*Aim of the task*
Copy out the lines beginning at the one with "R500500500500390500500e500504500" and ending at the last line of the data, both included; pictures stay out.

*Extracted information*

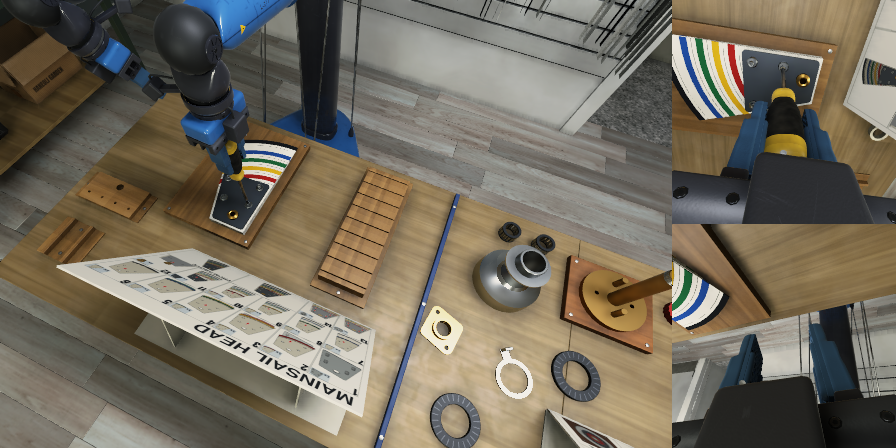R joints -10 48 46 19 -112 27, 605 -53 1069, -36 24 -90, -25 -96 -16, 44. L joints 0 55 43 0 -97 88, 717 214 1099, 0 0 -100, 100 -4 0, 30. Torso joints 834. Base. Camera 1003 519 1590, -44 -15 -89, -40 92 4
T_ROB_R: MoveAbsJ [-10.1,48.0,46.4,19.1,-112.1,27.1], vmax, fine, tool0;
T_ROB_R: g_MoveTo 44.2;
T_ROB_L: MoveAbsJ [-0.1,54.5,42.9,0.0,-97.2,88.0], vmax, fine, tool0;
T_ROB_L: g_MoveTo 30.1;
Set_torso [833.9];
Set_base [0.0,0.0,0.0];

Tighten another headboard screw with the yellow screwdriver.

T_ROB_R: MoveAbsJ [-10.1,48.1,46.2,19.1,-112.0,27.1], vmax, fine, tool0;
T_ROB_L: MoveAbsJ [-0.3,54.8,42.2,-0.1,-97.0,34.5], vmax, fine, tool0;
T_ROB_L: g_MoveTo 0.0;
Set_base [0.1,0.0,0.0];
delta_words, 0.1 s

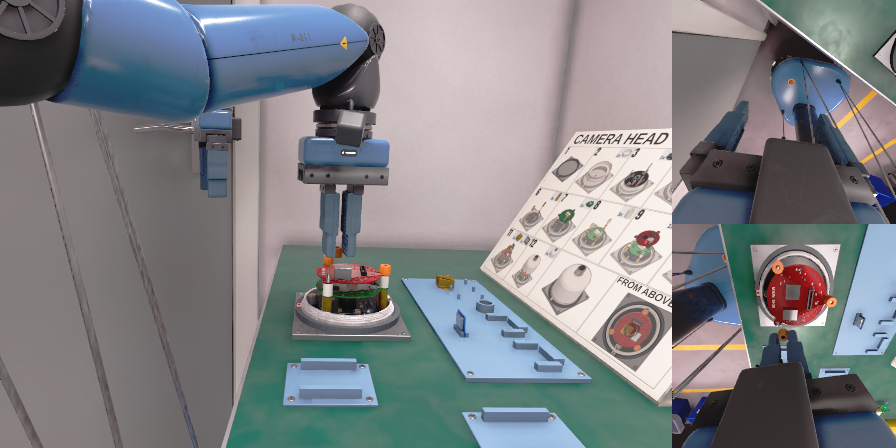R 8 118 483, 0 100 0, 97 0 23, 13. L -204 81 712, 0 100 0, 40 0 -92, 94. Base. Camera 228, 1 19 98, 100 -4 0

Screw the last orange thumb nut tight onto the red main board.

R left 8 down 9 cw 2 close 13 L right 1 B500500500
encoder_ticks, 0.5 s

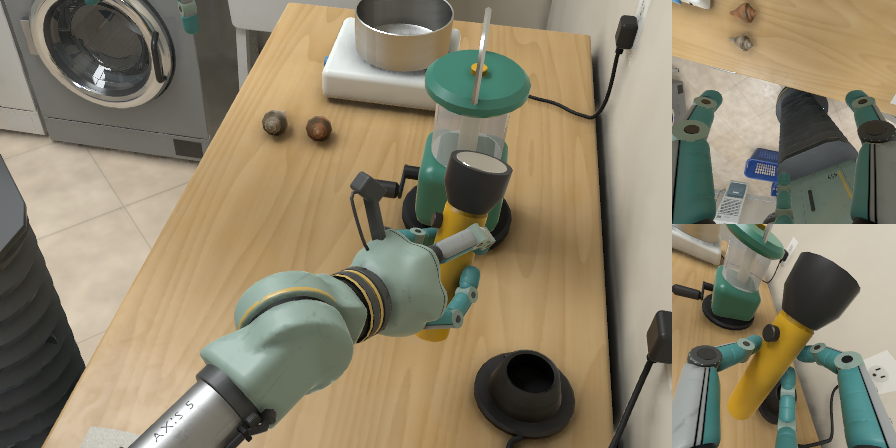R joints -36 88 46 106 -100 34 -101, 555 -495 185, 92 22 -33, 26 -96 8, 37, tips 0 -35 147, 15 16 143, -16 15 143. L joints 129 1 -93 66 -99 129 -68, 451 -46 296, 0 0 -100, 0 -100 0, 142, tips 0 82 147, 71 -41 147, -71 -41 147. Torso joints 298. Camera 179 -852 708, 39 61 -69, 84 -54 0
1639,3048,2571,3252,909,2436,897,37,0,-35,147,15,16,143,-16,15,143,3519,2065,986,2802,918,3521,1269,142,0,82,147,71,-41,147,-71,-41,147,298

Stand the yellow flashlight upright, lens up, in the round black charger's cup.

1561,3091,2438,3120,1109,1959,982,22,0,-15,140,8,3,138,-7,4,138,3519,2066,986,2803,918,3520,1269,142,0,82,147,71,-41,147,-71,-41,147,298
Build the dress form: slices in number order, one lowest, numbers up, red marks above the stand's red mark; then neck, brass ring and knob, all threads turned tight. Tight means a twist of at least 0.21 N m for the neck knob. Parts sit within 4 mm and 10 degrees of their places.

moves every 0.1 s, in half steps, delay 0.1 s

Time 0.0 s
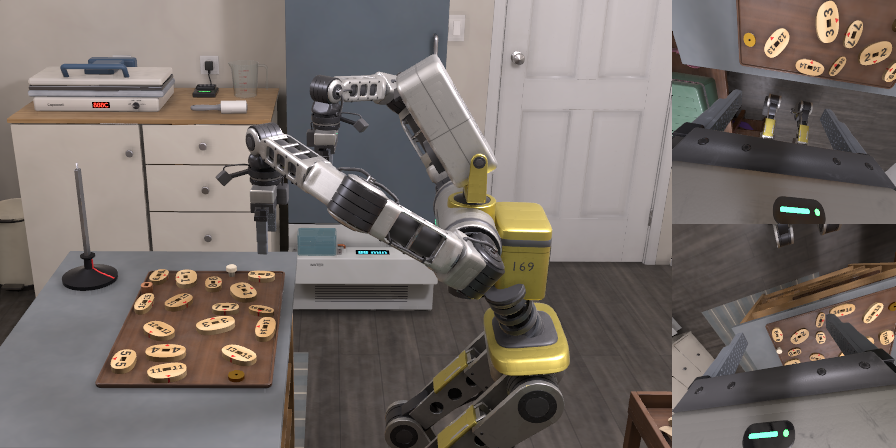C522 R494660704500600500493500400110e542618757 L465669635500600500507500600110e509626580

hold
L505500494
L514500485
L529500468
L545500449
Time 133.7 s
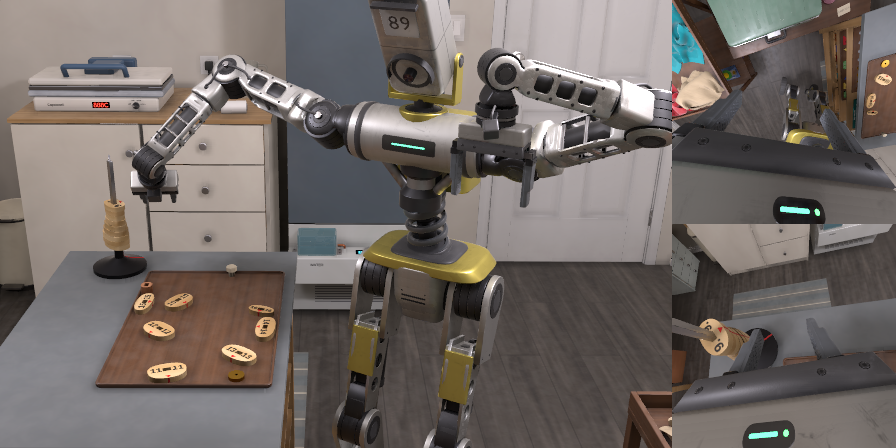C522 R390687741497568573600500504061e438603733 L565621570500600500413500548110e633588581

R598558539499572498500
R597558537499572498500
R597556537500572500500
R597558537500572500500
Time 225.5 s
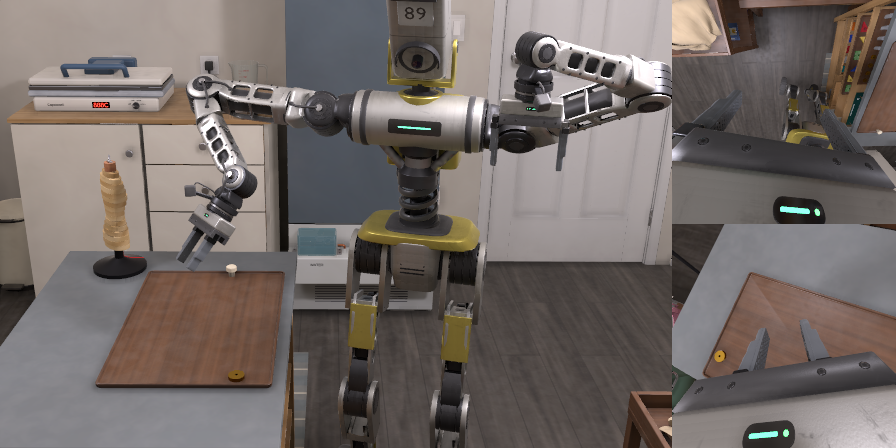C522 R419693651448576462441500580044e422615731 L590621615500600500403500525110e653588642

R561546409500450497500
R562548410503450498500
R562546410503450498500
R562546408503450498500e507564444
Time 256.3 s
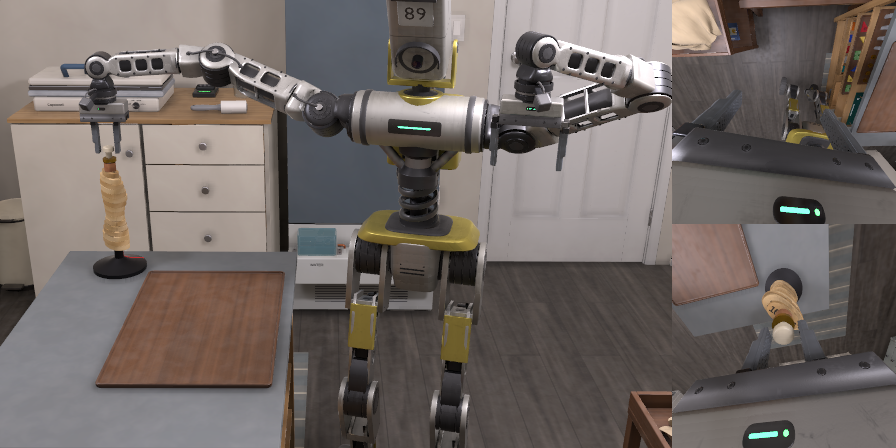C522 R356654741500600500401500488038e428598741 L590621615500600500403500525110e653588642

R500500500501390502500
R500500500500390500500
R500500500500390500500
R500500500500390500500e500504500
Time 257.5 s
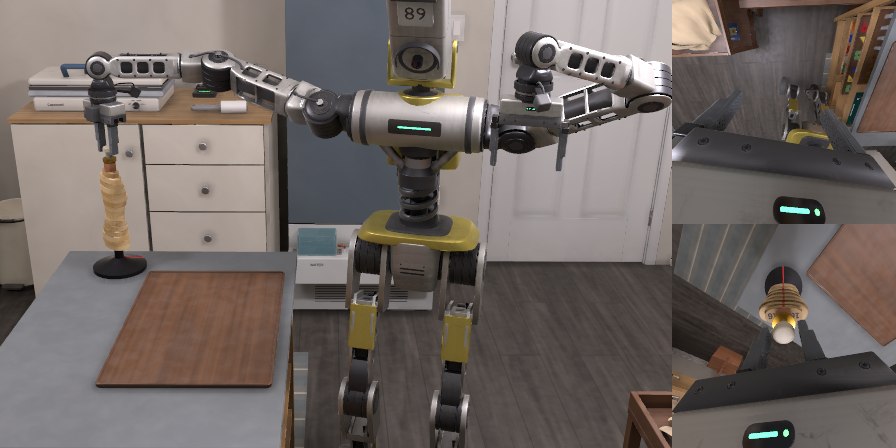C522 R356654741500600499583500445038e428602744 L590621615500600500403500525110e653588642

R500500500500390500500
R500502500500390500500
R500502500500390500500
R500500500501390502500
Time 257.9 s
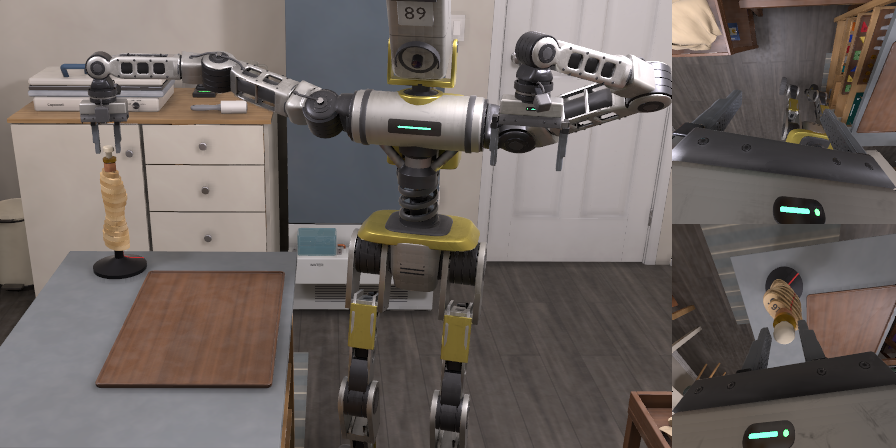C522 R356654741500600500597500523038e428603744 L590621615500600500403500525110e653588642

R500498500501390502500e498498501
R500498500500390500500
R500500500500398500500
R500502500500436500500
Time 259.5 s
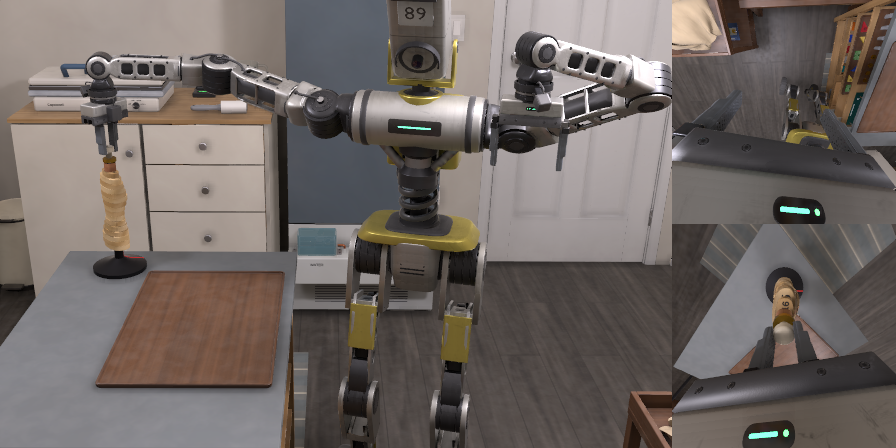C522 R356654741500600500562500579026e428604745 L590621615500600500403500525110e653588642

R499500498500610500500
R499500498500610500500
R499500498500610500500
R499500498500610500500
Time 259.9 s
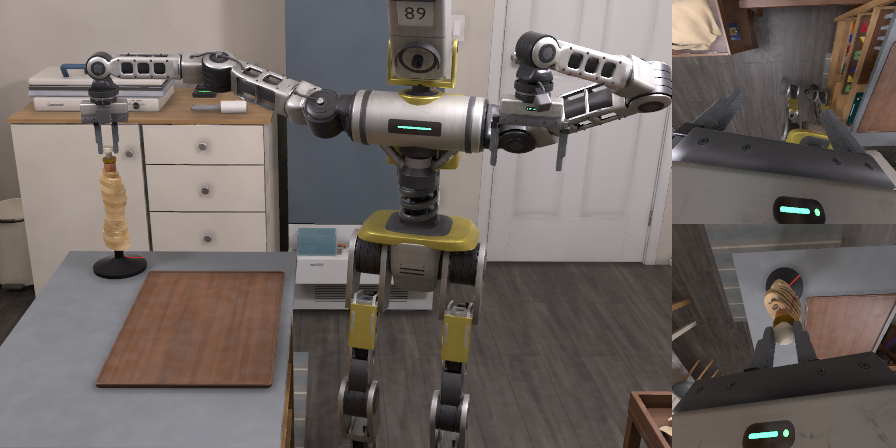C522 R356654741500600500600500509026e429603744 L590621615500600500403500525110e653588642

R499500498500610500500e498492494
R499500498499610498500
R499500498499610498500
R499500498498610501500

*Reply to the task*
R500500500500390500500e500504500
Time 257.5 s
C522 R356654741500600499583500445038e428602744 L590621615500600500403500525110e653588642

R500500500500390500500
R500502500500390500500
R500502500500390500500
R500500500501390502500
Time 257.9 s
C522 R356654741500600500597500523038e428603744 L590621615500600500403500525110e653588642

R500498500501390502500e498498501
R500498500500390500500
R500500500500398500500
R500502500500436500500
Time 259.5 s
C522 R356654741500600500562500579026e428604745 L590621615500600500403500525110e653588642

R499500498500610500500
R499500498500610500500
R499500498500610500500
R499500498500610500500
Time 259.9 s
C522 R356654741500600500600500509026e429603744 L590621615500600500403500525110e653588642

R499500498500610500500e498492494
R499500498499610498500
R499500498499610498500
R499500498498610501500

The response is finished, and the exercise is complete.